- Official logo
- Interactive map of Zoopark Tirana
- Date opened: 1961
- Location: Tirana, Albania
- Land area: 6.09 ha (15.0 acres)
- Owner: Tirana Municipality
- Management: Agjencia e Parqeve dhe Rekreacionit
- Website: APR Tirana

= Zoopark Tirana =

Zoopark Tirana (Kopshti Zoologjik i Tiranës) is a public zoo located in Tirana, Albania. It is the only zoo of its kind in the country. Built during 1960–1961, the zoo is concentrated in an area of 6.09 ha in the southern part of the city, between the Grand Park and the Botanical Gardens.

== Infrastructure ==
Presently the infrastructure of the zoo is in a bad state, needing funds for reparations and animal care. There are not many animals on display, just some: bears, lions, llamas, monkeys, wolves, foxes, and some birds the zoo is still popular with local visitors and children who come here to play.

==Controversy==
The zoo has been described by many visitors as an animal prison, mostly because of the bad conditions in which the animals live.

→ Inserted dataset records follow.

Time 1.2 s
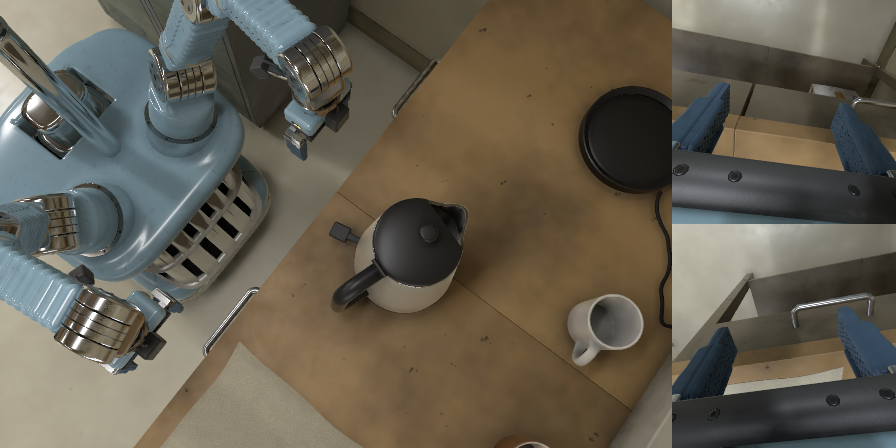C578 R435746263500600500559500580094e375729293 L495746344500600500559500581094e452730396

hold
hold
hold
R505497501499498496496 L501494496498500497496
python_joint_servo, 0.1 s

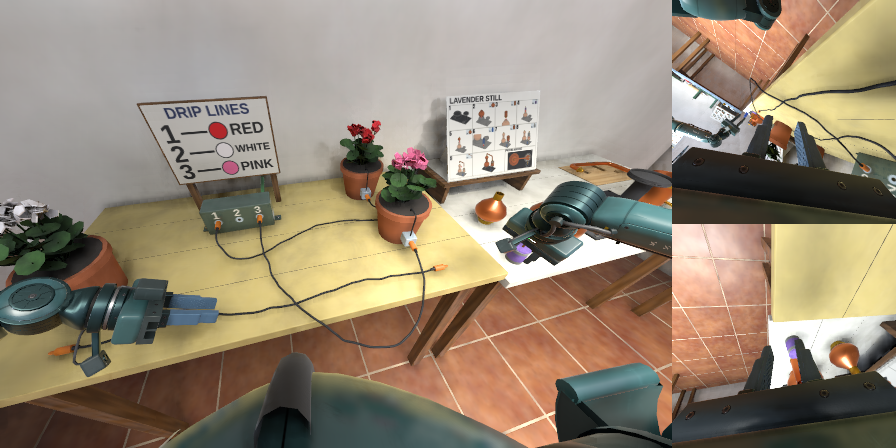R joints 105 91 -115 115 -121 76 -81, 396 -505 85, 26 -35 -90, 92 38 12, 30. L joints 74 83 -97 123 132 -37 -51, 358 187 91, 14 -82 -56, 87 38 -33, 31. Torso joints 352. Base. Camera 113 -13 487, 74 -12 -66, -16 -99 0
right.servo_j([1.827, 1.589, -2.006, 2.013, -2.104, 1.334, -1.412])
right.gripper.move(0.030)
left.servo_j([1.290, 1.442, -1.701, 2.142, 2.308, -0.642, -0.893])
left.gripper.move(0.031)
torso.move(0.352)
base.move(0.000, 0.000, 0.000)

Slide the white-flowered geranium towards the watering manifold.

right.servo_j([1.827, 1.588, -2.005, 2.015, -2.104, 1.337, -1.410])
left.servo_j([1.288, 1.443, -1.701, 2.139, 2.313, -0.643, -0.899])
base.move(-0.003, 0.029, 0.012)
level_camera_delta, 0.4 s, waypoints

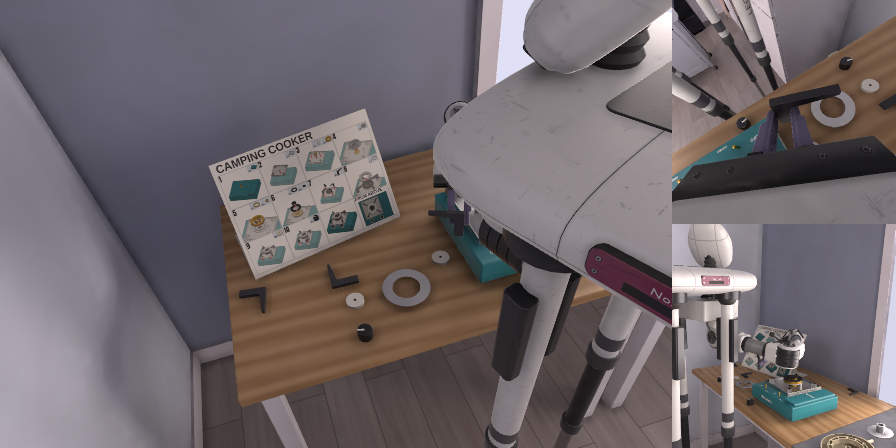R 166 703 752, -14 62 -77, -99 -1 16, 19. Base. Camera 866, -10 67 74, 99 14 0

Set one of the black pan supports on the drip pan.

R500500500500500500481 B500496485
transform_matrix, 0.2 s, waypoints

On 2015 it was closed because a video footage was released, in which a bull attacked a donkey and nothing was done to help the animal. Animal Activists and Environmentalists always pressured the local authorities to close the zoo down and end the cruelty towards the animals kept there.

Tirana's Municipality recently announced its intention to extend the zoo into a park, creating better conditions for the animals. The natural landscape of the zoo full of trees and green spaces has been tarnished considerably with the rise of new apartment flats in the area.